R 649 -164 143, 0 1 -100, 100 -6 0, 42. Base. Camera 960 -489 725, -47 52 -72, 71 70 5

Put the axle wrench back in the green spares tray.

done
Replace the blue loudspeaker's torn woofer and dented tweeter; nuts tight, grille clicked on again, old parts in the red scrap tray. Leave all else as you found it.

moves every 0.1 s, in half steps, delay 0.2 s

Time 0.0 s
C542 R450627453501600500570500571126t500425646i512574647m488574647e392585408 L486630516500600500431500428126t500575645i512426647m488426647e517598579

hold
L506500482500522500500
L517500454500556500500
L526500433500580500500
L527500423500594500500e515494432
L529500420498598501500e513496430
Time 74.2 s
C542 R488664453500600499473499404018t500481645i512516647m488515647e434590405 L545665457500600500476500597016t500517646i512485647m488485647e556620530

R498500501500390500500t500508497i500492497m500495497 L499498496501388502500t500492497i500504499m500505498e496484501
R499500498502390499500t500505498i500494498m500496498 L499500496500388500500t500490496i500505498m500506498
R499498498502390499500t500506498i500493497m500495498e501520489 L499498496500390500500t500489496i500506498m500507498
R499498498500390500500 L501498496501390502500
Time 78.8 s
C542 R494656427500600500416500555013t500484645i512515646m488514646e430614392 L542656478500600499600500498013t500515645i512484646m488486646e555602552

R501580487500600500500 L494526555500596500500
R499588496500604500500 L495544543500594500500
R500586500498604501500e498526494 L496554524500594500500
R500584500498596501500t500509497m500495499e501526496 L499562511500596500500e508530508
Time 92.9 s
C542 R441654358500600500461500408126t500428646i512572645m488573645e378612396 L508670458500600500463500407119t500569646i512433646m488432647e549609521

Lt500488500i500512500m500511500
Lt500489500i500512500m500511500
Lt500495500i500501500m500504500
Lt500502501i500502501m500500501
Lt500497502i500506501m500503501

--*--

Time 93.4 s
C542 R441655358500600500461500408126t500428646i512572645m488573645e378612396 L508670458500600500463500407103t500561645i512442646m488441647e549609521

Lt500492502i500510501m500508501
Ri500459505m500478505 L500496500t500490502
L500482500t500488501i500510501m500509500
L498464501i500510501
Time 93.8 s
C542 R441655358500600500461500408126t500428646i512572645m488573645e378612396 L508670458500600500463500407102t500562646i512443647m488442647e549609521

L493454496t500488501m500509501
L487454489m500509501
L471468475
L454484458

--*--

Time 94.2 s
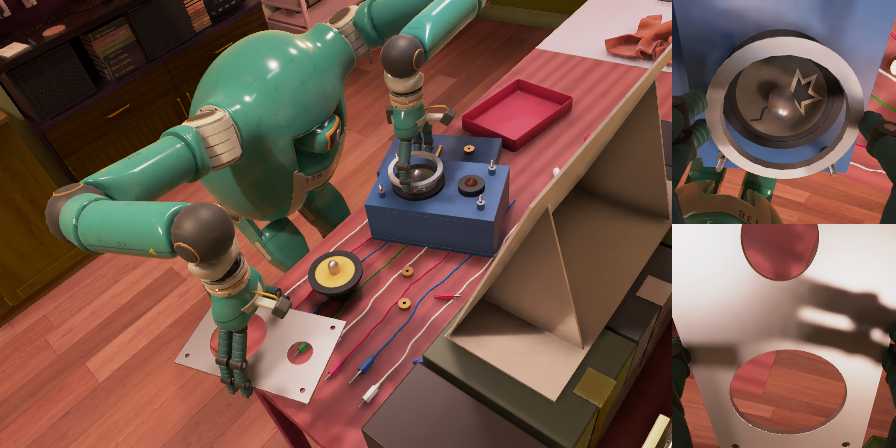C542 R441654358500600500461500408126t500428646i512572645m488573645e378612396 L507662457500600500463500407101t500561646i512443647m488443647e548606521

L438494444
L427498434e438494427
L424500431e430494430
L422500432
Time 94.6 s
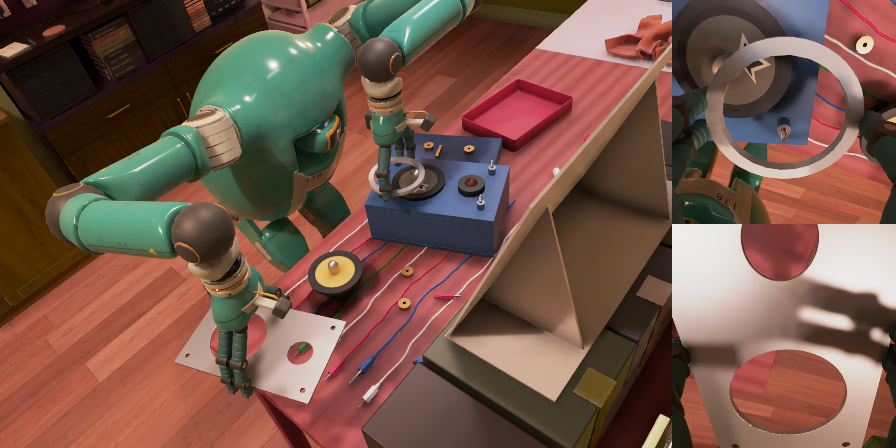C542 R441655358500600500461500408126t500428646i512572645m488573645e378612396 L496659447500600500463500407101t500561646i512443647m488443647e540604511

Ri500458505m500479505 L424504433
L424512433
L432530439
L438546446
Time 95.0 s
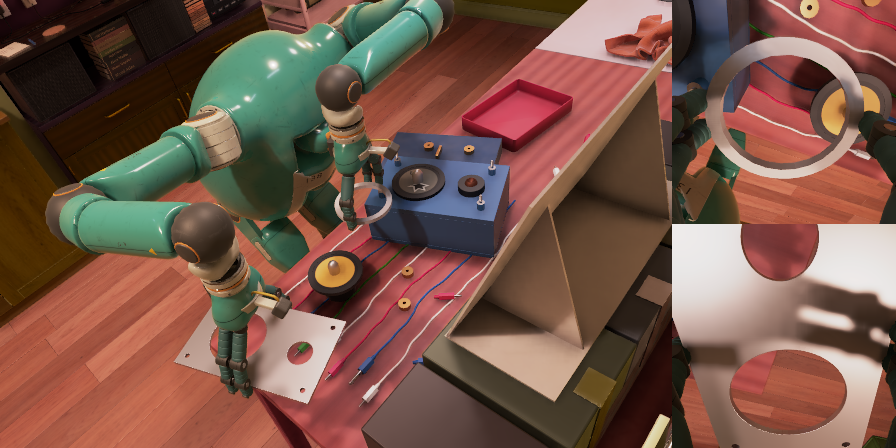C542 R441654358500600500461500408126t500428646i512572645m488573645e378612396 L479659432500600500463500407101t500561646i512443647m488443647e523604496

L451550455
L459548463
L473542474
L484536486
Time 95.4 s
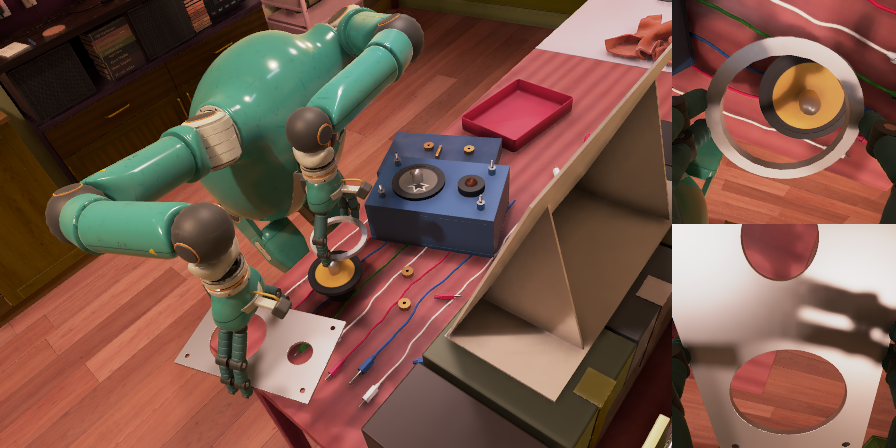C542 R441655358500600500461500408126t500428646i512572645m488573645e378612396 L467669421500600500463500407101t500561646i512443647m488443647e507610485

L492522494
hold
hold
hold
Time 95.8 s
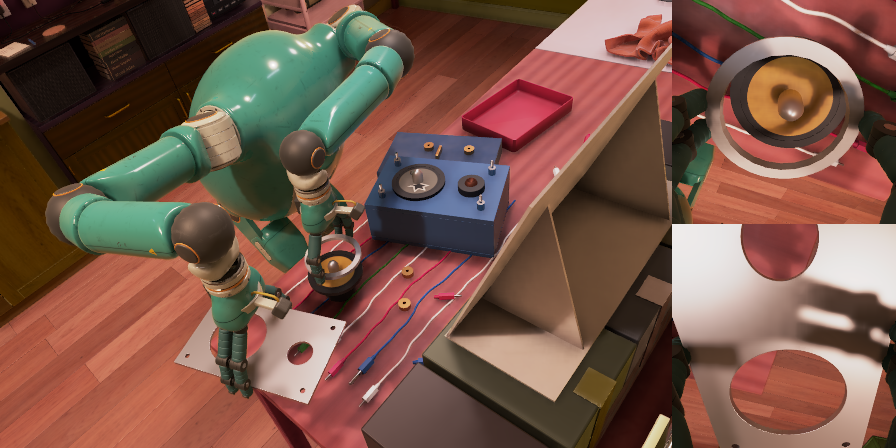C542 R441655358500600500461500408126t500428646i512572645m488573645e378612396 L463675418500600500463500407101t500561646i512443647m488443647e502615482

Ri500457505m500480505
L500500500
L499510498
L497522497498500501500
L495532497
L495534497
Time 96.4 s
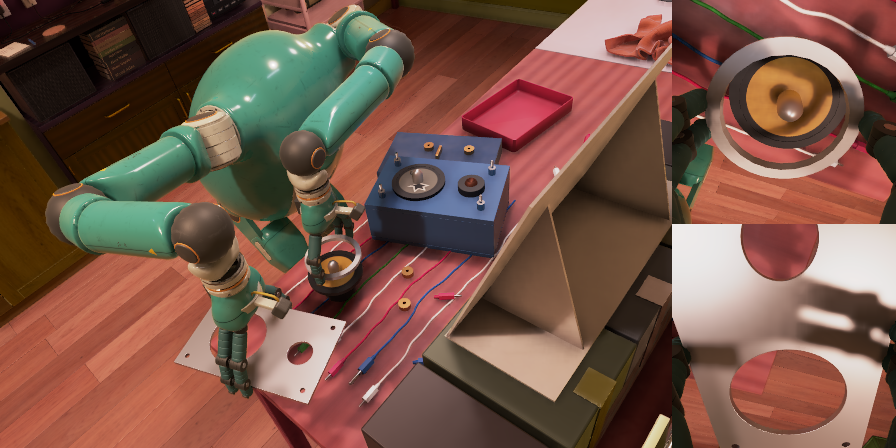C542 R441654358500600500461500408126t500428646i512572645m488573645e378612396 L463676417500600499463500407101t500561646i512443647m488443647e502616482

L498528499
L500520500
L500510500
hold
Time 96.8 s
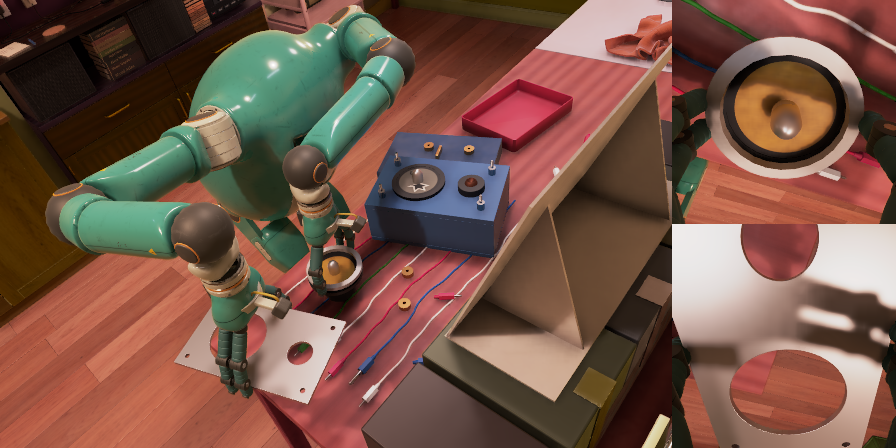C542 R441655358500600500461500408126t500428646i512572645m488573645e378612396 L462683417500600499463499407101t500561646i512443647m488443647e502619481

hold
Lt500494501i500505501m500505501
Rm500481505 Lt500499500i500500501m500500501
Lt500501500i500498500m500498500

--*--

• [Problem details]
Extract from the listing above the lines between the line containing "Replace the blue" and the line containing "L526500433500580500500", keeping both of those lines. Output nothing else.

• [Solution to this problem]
Replace the blue loudspeaker's torn woofer and dented tweeter; nuts tight, grille clicked on again, old parts in the red scrap tray. Leave all else as you found it.

moves every 0.1 s, in half steps, delay 0.2 s

Time 0.0 s
C542 R450627453501600500570500571126t500425646i512574647m488574647e392585408 L486630516500600500431500428126t500575645i512426647m488426647e517598579

hold
L506500482500522500500
L517500454500556500500
L526500433500580500500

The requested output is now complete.